The employment contract is probably the most important document you can give your staff… but costly mistakes are far too common.… especially when using an old template or buying a “one size fits all” contract online.

Not updating contracts regularly

Employment law is constantly changing. Case law is always developing and new legislation is introduced at least twice a year. We see some very good contracts but the majority haven’t kept pace with even the most basic changes. It is easy to keep using an old contract again and again… until there is a dispute

Poorly drafted restrictive covenants 

Restrictive covenants (clauses which restrict what an employee can do after their employment ends) will only be enforceable if you have a legitimate business interest to protect and go no further than protecting that interest. If what you are tying to stop the employee from doing is too onerous, it won’t be enforceable. If the restriction is for too long a period or covers too great an area – it won’t be enforceable.

Many employers who adopt a “one size fits all’ approach will find their efforts to protect the business are void. Case law in this area is developing all the time so it is always advisable to seek legal advice when a new employee starts or is promoted.

Not having service agreements in place for executive directors

Your directors are likely to be among the most valued employees in your business and also have the potential to do the most harm should things turn sour. Always have written service agreements o employment contract in place to protect your business.

Making policies contractual

Stating that all policies and procedures are contractual is a bad idea.

Making  a policy contractual takes away your discretion on how and when to apply it. If you depart from a contractual policy then you are at risk of a breach of contract claim.

If policies are contractual then employees’ consent will be required to make any changes to them. This is easier said than done and rarely quick.

Refer to the company’s policies in the contract and state that the employee is required to abide by them, but make clear that they are non-contractual and can be varied or withdrawn at any time.

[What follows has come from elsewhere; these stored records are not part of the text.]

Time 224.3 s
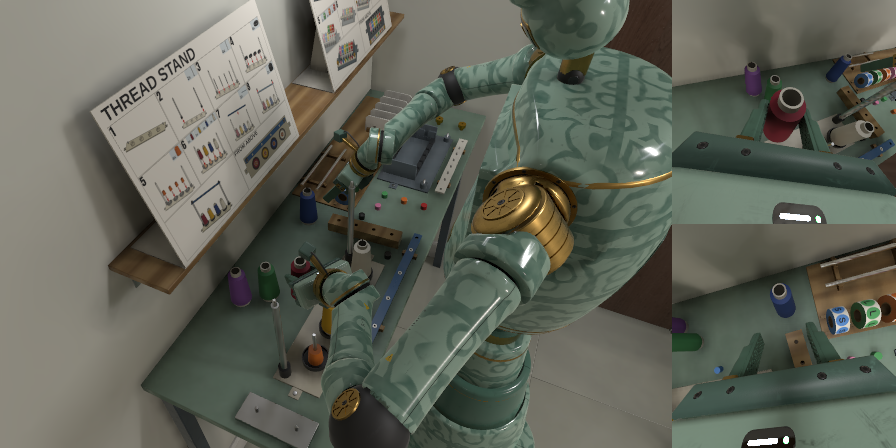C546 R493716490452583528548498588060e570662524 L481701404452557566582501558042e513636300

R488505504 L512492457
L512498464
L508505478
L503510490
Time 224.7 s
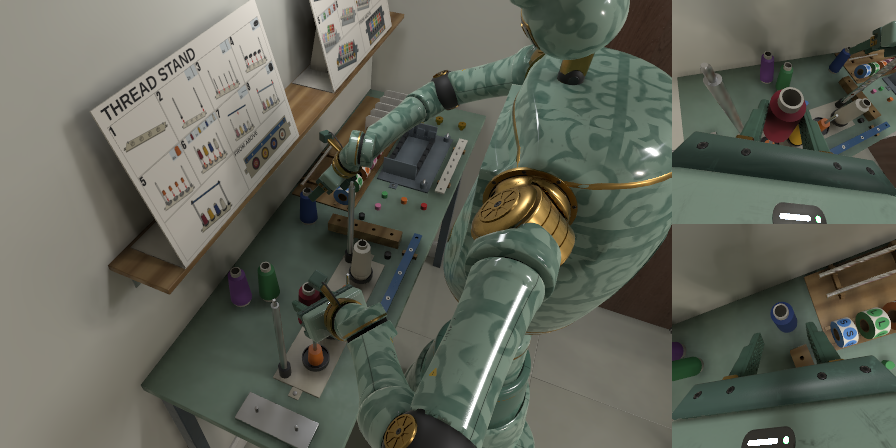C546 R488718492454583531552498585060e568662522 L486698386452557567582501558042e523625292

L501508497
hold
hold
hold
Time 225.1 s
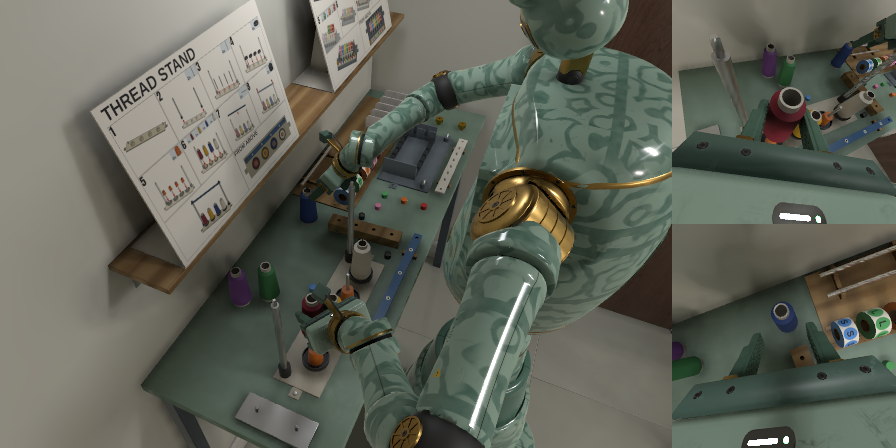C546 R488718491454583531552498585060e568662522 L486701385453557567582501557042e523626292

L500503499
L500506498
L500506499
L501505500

Non-compliance with the law

Ensure your contracts comply with at least the minimum requirements under law. For example, check that your employees are receiving at least the  minimum wage, the minimum holiday entitlement, and that their notice period is not below the statutory minimum.

In addition, Section 1 of the Employment Rights Act 1996 requires employers to provide employees with a written statement of certain ‘particulars’ of employment, so make sure these are all included. Many of these particulars would be included in any employment contract as a matter of course (e.g. job title, hours of work, salary) but others are easier to forget (e.g. how holiday pay on termination is calculated, who the employee should submit any grievance to). Additional particulars will be required by law from April 2020, so diarise another contract review next spring.

Failing to include a payment in lieu of notice (PILON) clause 

Since the tax law changes in April 2018, there is no longer a potential tax benefit by not including a PILON clause in the contract.

The risk of not including a PILON clause and then paying the employee in lieu of notice is technically a breach of contract which would make your efforts to protect your business with restrictive covenants unenforceable.

Stating that the employee consents to the company processing their personal data

Since the advent of the General Data Protection Regulation (GDPR), you should no longer rely on such consent. Instead, a privacy notice should be issued to employees setting out the legal basis upon which you will process their data, what is processed, how long it is stored, and what their rights are in relation to the data etc.